2.1.06 6:27 pm
after much thinkin n all ive come to realise dat 2006 is juz another year in my life...another year 4 me to realli get up n started on thangz all over again...another year to fall n stand up on my own two feet...another year 4 me to face the obstaclez placed upon me...another year for me to find out wat im gonna do for myself in da future n to find myself...
2005...*ponderz again* itz a year in which frenshipz was built n broken...i find myself betrayed by some...yet understood by few...to those hu realli were there 4 me i wanna thank u...

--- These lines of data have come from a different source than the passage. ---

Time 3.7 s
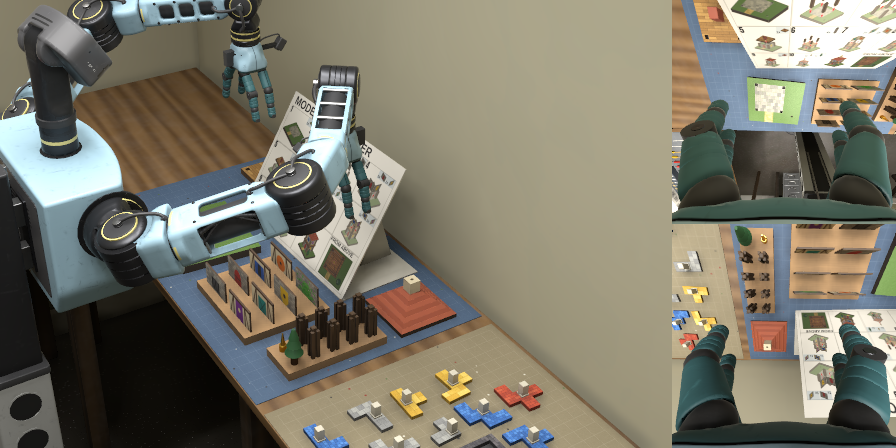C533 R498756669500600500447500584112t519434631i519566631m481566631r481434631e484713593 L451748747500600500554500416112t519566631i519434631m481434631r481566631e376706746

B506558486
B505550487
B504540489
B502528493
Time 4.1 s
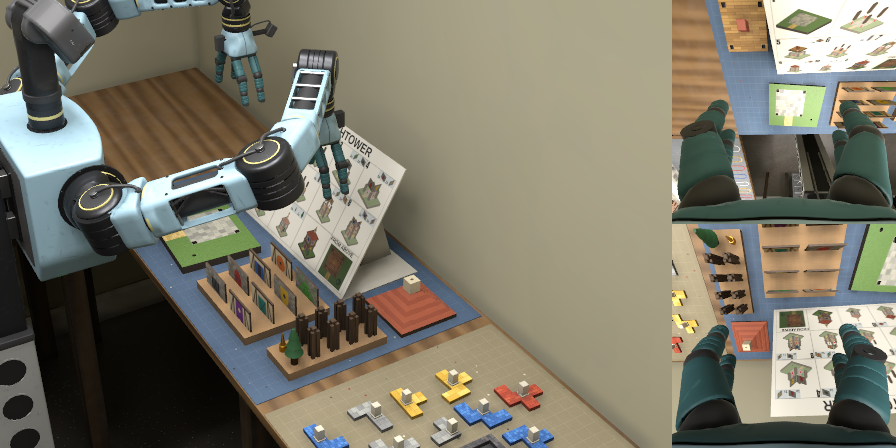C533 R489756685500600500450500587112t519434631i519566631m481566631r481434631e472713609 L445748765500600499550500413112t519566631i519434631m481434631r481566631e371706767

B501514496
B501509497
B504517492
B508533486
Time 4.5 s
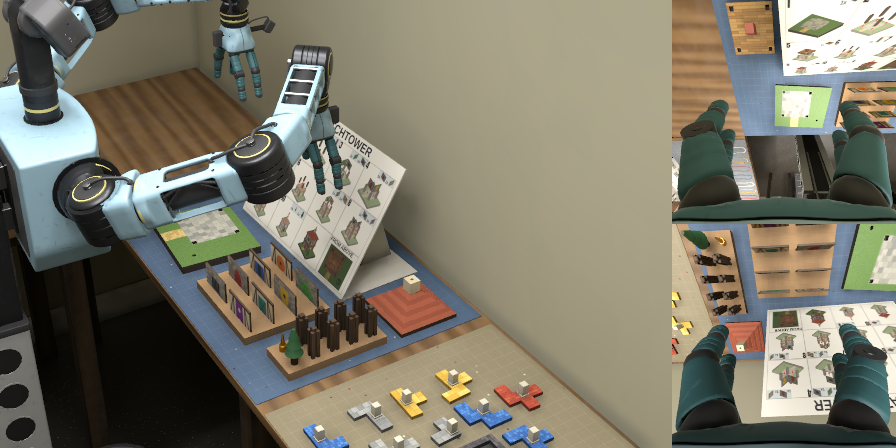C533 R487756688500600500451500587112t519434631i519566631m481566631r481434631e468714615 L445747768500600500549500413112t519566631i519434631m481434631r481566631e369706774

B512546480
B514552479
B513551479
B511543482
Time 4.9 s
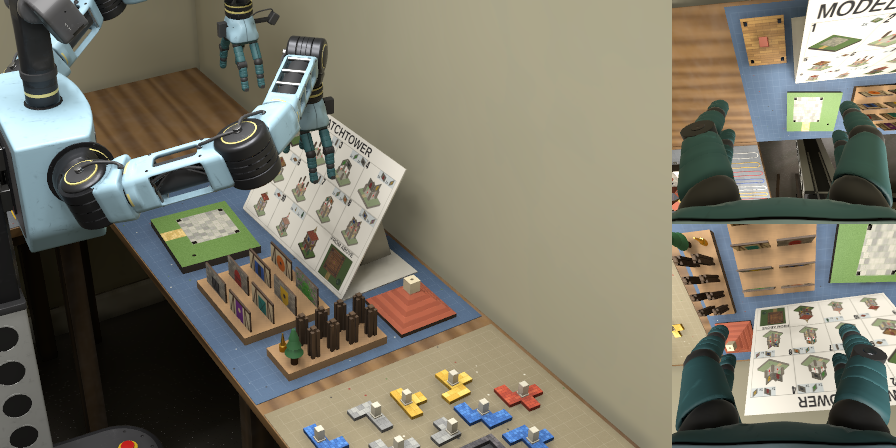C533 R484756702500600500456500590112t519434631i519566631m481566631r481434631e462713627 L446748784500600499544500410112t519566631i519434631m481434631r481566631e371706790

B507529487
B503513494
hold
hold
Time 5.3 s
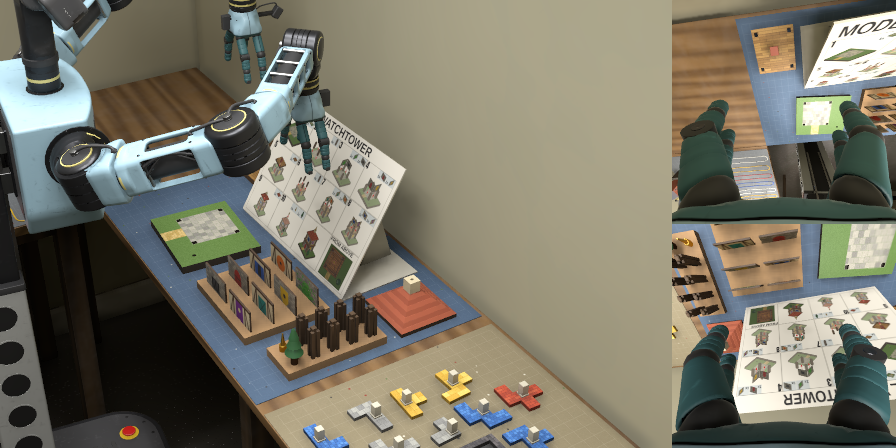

TO MA BITCHEZ:we've been frenz since sec skewl bt only got closer in sec 3...i hope our frenship will last till a last time...till death do us part...kita 5 mcm org giler...partnerz in crime...ala is the kakak hu keep us together..yati bein neutral help us decide wat we shud be doin...su ko satu2 la yg secretive...sama kita pon nk secretive...haiyo...open up to us ok???fika...ko da mischievious one...cpt la grow up..muhahahha...jgn nk stay dat 15 year old bitch tau...ko da 18...stop flirting soo much la...aku lak??u guyz noe kan..lol
THE GUYZ:kamal,nas,nadzif,luqman,azmi,zuhairi u guyz realli made ITE life the best of the best...i noe all of us haf been seperated one way or another bt i do hope or frenship wun juz go down da drain...we're all drifting apart...i lost ur hp no..im gettin them back slowly...plz keep me update n ill keep u updated on everything...i will...jgn gadoh plz...to tink im cryin rite now coz everyone'z seperated...everyone dun seem to be close to each other no more...wat happen people???i hope diz wun happen again ok???the bickering nvr occured before...y now??y???letz settle diz prob like civilised humanz ok???

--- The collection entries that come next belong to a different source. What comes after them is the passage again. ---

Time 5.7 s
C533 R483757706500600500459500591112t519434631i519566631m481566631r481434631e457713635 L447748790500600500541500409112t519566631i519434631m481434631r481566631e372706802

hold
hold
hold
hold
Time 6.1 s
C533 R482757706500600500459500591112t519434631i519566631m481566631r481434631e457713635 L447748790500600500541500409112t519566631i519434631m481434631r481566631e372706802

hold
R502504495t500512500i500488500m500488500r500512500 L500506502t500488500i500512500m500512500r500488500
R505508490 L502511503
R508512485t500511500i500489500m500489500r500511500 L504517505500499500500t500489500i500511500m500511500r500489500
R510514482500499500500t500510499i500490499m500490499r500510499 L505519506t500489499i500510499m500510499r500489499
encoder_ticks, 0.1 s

TO NAS:im sori i wasnt keepin contact wif u due to everything...i hope ur ok..i hope u wun land in hospital again...plz take care of urself...heart attack aint no laughin matter...mkn obat ok nas...rest byk2...jgn fikir sgt psal itu u noe hu i noe hu ok???we'll settle it once n for all...
TO SUHAIDAH:su i miss u...like i said to the guyz we're drifting apart...bt luckily we still haf msn to stay in contact kan???brr i sori i buih u dat day ok???my fault...stupid work...bt nowi got a hp u juz call me ok???n u dun shy2 juz call my hp lau u got prob ok???our secretz r our secretz..we shant tell anione..letz bring it to our gravez...muackz...
TO LOOT:hun im soo thankful dat i found u...u pampered me soo much wif ur cute-sinezz,ur lovingnezz,ur cheekynezz...hehe...a day w/o u is like 10 yearz w/o u...its soundz soo exagerrating...bt itz true..although we do squabble n get oh so jealous of each other over small tinsy matter i still love u...n i dun wanna get seperated from u...thankz a kezillion 4 everythang...i noe u tahan my bimboticnezz,my stubbornezz,my tamperz my pms n all...hu wud be able to tahan it if it werent u...muackz...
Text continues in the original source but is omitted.